Ensembles allow multiple models to be connected into a directed inference graph, where outputs of one model become inputs of the next — without Python orchestration.

This is the key to flattening the diffusion loop.


4. Flattening the Diffusion Loop with Ensemble Scheduling

Instead of executing:

for t in timesteps:
  latents = scheduler(unet(latents, t))

The loop is unrolled explicitly inside a Triton ensemble.

Each denoising step becomes:

  • one UNet call,
  • followed by one scheduler step,
  • passing latents and timesteps forward explicitly.

This transforms a dynamic loop into a static inference graph.


5. Overview of the Ensemble Pipeline

The ensemble model (generate_20_pipeline) defines:

  • all inputs (prompt, seed, masks, guidance, control signals),
  • all intermediate tensors,
  • all denoising steps,
  • and final decoding and post-processing.

The pipeline consists of:

Text Processing

  • 1_tokenizer
  • 2_text_encoder (positive & negative prompts)

Conditioning

  • 4_conditionner
    • prepares latents
    • builds ControlNet inputs
    • computes timesteps
    • assembles embeddings

Denoising Loop (Unrolled)

  • Repeated blocks of:
    • 5_denoiser (TensorRT UNet)
    • 6_scheduler_step

Each step:

  • consumes the previous latent state,
  • applies guidance, ControlNet scales, and IP-Adapter weights,
  • produces the next latent and timestep.

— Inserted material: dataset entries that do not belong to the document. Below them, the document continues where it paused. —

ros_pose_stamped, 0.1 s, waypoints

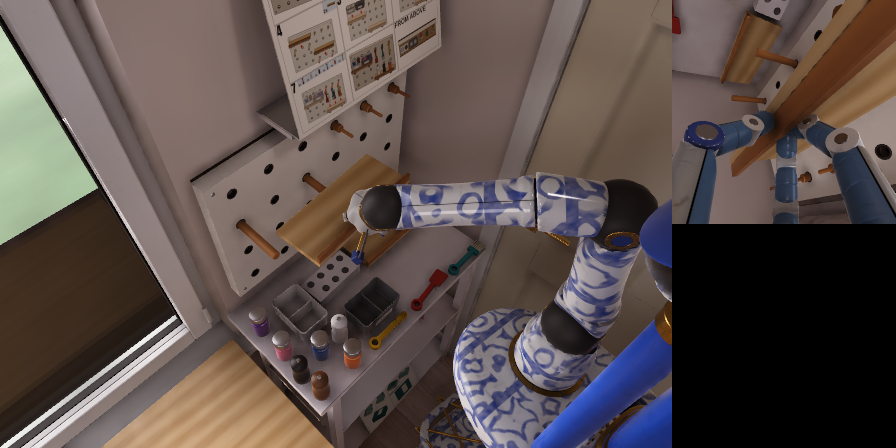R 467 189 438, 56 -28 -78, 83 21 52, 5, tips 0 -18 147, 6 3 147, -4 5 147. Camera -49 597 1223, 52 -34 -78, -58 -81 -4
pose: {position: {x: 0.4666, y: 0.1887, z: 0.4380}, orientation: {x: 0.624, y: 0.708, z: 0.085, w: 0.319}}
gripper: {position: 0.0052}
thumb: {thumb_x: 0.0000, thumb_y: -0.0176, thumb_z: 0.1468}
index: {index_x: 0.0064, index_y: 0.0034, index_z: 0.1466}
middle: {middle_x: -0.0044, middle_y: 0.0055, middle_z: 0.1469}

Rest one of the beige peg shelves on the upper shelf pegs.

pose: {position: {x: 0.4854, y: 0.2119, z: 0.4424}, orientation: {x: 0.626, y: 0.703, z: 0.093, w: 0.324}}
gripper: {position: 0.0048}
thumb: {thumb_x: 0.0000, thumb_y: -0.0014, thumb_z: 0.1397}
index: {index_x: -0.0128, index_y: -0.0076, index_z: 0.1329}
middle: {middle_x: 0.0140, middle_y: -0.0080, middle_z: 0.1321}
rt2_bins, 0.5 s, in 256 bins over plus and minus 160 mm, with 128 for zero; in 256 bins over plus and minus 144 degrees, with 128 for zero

This continues until the final denoising step.

Decoding & Post-Processing

  • 7_vae_decoder
  • 8_postprocessor
    • blending
    • inpainting
    • enhancement logic

All of this is executed inside Triton, without Python in the loop.


6. Why This Matters in Production

This architecture provides several critical advantages:

Deterministic Performance

  • No Python control flow
  • Fixed execution graph
  • Predictable GPU utilization

High Throughput

  • TensorRT-optimized kernels
  • Reduced CPU-GPU synchronization
  • Better batching opportunities

Modularity

  • Each component can be updated independently
  • Easy A/B testing (e.g. new UNet, new scheduler)
  • Clear separation of concerns

Scalability

  • Multiple pipelines (img2img, inpaint, ControlNet variants)
  • Horizontal scaling across GPUs
  • Cloud-friendly deployment

7. Handling Complex Inputs

The pipeline supports:

  • variable image sizes,
  • multiple masks,
  • ControlNet conditioning,
  • IP-Adapter embeddings,
  • product-specific blending and enhancement logic.

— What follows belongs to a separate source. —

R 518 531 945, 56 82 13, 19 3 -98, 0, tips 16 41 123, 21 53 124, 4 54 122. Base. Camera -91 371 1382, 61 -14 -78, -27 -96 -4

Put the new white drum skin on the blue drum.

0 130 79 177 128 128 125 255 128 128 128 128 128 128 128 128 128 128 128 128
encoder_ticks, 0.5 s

All of this is expressed as dataflow, not code.

This is crucial:

production diffusion is a data orchestration problem, not a model problem.

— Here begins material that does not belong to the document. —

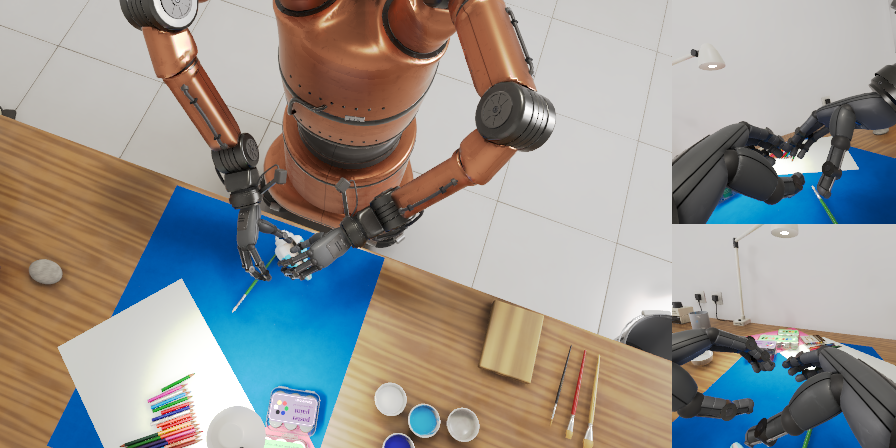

8. Stable Diffusion as a System, Not a Model

The key lesson from this work is that Stable Diffusion is not a single model — it is a distributed inference system.

Performance does not come from:

  • a better checkpoint,
  • or a faster UNet alone.

It comes from:

  • graph design,
  • memory reuse,
  • execution order,
  • and removing Python from the critical path.

Triton ensemble scheduling makes this possible.


Closing Thoughts

Optimizing Stable Diffusion 1.5 for production requires rethinking how diffusion is executed. By:

  • decomposing the pipeline,
  • compiling models with TensorRT,
  • and flattening the denoising loop using Triton ensembles,

we move from an experimental Python workflow to a robust, scalable inference system.

This approach turns Stable Diffusion from a research artifact into production infrastructure.